Page MenuHomePhabricator

Add new datatypes for wikitext
Open, MediumPublic

Description

We may create a new datatype for wikitext. Values may have simple html formatting (bold, italics, etc) and link (internal, external), but not templates, parser functions, magic words and most tags. The text may be:

  1. Untranslated wikitext
  2. Monolingual wikitext
  3. Multilingual wikitext (most usually)

This may be exported as three ways:

  1. Wikitext used in Wikimedia project (e.g. [[c:|Commons]] is a '''Wikimedia''' project.) (Default display in Wikidata interface; need to resolve T42128 first)
  2. Wikitext used in other 3rd-party MediaWiki project (e.g. [[commons:|Commons]] is a '''Wikimedia''' project.)
  3. HTML (e.g. <a href="https://commons.wikimedia.org/wiki/">Commons</a> is a <b>Wikimedia</b> project.)

Use cases:

  1. Several usage note properties (https://www.wikidata.org/wiki/Property:P41 for example)
  2. Pages like https://www.wikidata.org/wiki/Wikidata:Tools/External_tools , which is proposed to be converted to items
  3. File descriptions in Commons may contains links to other pages
  4. See T139573: Simple html formatting within Wikidata labels

Event Timeline

Another use case, several times discussed and used on frwiki, is image legends which frequently use wikitext on Wikipedia.

Bugreporter renamed this task from Add a new datatype for wikitext to Add new datatypes for wikitext.Feb 15 2017, 7:53 PM

As we are still waiting for T86517 to be able to add chemical nomenclature to Wikidata, that won't be possible without simple formatting.

Formatting (like <sub>, <sup>, <i> and <small>) is inseparable part of chemical systematic names and the need to use formatting is clearly indicated in the IUPAC nomenclature recommendations. Inability to add fully correct chemical names will be a significant step backwards, especially in view of the fact that many other chemistry databases provide fully correct names (cf. ChEBI database for example: (R)-methyl phenyl sulfoxide). It is understandable that label/description/aliases are not meant for this, because are just simple text, but properties should allow the addition of correct data.
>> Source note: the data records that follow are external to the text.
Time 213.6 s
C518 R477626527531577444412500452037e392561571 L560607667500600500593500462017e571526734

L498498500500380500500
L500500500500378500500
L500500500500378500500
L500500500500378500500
It is therefore important to:

  1. use simple formatting with multilingual and monolingual text datatypes or
  2. provide different way to indicate which parts of the multilingual/monolingual values should be formatted by the end-user and how, e.g. by using regex in specific property that (a) would format the value in WD and (b) could be used by the end-user of data.

Using the second option has some limitations, e.g. right now we are losing information about which parts of the title should be italic, what is quite important in reusing the titles of scientific papers, e.g. Anti-complement Activity of Constituents from the Stem-Bark of //Juglans mandshurica// – because of this I'm not able to reuse WD data, as imported title won't be typographically correct. Seems a minor problem? Maybe, but this is a problem that decides whether to use the title or not.
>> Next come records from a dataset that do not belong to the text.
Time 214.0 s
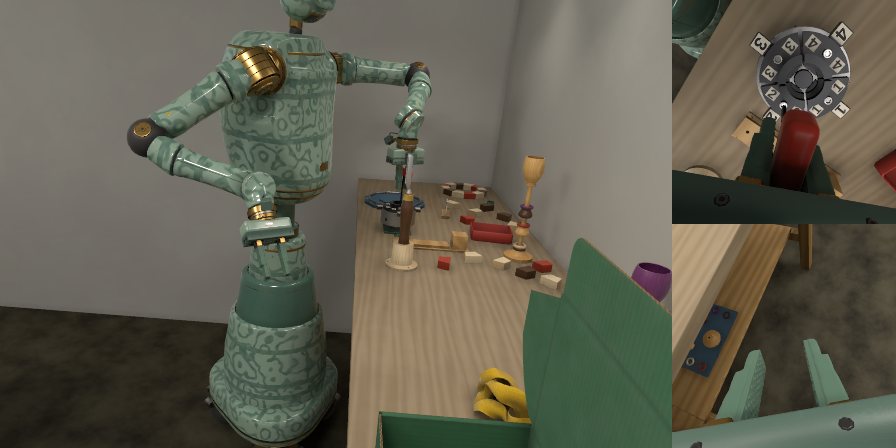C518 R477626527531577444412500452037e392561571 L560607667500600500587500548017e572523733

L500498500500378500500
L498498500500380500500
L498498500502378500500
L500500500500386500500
I am considering implementing a prototype for this (as part of the non-WMF deployed extension MathSearch). I am worried this might cause a heavy load on the current SPARQL endpoint backed by blazegraph.
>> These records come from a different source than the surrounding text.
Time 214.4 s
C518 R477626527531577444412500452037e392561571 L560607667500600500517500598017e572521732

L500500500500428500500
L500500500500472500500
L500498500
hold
Does anyone know if one can mark a datatype as exempt from the SPARQL endpoint?

An alternative to this datatype, would be to store wikitext on the wiki in templates and develop an API to get the template parameters together with the wikidata item data. When looking at the structured data on common projects, it seems that the data stored on-wiki and in the media information are disjunct. I think it would be useful to get the image's description value and the rest of the mediainformation via one endpoint. If it were easy to read and write template parameters via an API, they would probably already exist. Thus, I think this alternative is better but harder (too hard) to implement.